Akide, kalbin şeksiz ve şüphesiz Allah’a bağlanmasıdır. Akide; tasavvurun, tavrın ve kararın Allah’ın diniyle mukayyed kalmasının garantisidir. Akidenin, akideye sadakatin kalmadığı bir yerde her şey sakatlanmaya ve sakat kalmaya mahkûmdur.
Müslümanların akideleri, Müslümanların varlık sebebidir. Müslümanlar hangi mekânda ve hangi zamanda yaşarlarsa yaşasınlar, kendi akidelerinden ve akitlerinden sorumludur.
“Ey iman edenler!
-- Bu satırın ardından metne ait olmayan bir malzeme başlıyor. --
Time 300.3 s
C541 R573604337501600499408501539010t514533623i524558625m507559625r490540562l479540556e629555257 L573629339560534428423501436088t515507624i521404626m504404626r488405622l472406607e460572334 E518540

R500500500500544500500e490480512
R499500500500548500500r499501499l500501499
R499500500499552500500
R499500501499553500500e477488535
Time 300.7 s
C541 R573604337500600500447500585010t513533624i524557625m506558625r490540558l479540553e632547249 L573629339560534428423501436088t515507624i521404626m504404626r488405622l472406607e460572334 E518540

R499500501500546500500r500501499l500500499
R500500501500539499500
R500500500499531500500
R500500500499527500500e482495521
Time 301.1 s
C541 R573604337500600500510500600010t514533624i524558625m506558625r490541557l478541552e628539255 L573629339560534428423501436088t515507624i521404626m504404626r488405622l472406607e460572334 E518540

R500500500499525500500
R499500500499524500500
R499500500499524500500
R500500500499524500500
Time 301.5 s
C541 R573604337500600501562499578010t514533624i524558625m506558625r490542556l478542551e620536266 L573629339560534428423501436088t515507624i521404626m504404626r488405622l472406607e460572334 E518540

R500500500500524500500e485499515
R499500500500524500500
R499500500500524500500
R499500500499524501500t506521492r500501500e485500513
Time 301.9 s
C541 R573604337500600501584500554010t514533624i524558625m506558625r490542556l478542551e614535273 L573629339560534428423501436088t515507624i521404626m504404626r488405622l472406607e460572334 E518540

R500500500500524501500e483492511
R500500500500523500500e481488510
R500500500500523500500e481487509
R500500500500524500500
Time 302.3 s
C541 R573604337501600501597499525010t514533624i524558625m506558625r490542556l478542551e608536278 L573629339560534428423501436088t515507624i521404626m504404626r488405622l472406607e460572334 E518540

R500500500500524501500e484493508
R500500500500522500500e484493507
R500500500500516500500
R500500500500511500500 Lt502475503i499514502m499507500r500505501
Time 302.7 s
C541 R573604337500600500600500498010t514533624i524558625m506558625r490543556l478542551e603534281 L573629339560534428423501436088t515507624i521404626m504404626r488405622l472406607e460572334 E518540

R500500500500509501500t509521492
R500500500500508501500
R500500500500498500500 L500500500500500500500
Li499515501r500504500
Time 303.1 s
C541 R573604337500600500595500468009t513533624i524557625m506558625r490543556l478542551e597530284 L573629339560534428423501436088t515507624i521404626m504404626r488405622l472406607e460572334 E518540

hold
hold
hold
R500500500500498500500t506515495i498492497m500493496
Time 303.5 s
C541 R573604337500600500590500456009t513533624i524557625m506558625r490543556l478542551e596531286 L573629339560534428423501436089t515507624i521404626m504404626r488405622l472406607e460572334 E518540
Akitlerinizi yerine getirin. İhramlı iken avlanmayı helâl saymamanız kaydıyla, okunacak (bildirilecek) olanlardan başka hayvanlar, size helâl kılındı. Şüphesiz Allah istediği hükmü verir.” (Maide Sûresi/ 1)
Bu âyet-i kerime, öncelikli olarak Kalû Belâ akdine, Kelime-i Şehadet akdine sahip çıkmamızı bizden istiyor. Müslümanlar olarak akidemiz bütün sözleşmelerimizin, bütün akitlerimizin miy’arı, ölçüsüdür. İmanın ölçüsüne uymayanın adı ister yasa olsun, ister anayasa olsun ve isterse başka bir şey olsun batıl ve atıldır. İmanın ölçüsü; Kur’ân’ın ölçüsüdür, Peygamberin sahih sünnetinin ölçüsüdür. Örnek ve önderimiz Hz. Muhammed (sav) uyarıyor: “Birtakım adamlara ne oluyor ki, Allah’ın Kitabında olmayan şeyleri şart koşuyorlar. Allah’ın Kitabından olmayan şart batıldır, yüz tane olsa da. Zira Allah’ın hükmü en doğru olandır. Allah’ın şartı en doğru olandır.” (bk. Buhârî, Mekâtib,1-3,5; Şurt,10,17; Nesaî, Talâk, 31; Ahmed b. Hanbel, VI,183)
Allah’ın kitabında olmayan şartları ileri sürmek, Allah’ın kitabından alınmayan, Allah’ın kitabına uygunluk arz etmeyen aksine Allah’ın kitabıyla çelişen ve çatışan yasaları ve anayasaları Müslümanlara dayatmak, batıl ve atıldır. Böyle bir şeyi sevmek ve savunmak tevhid akidesine karşı sadakatsizliktir.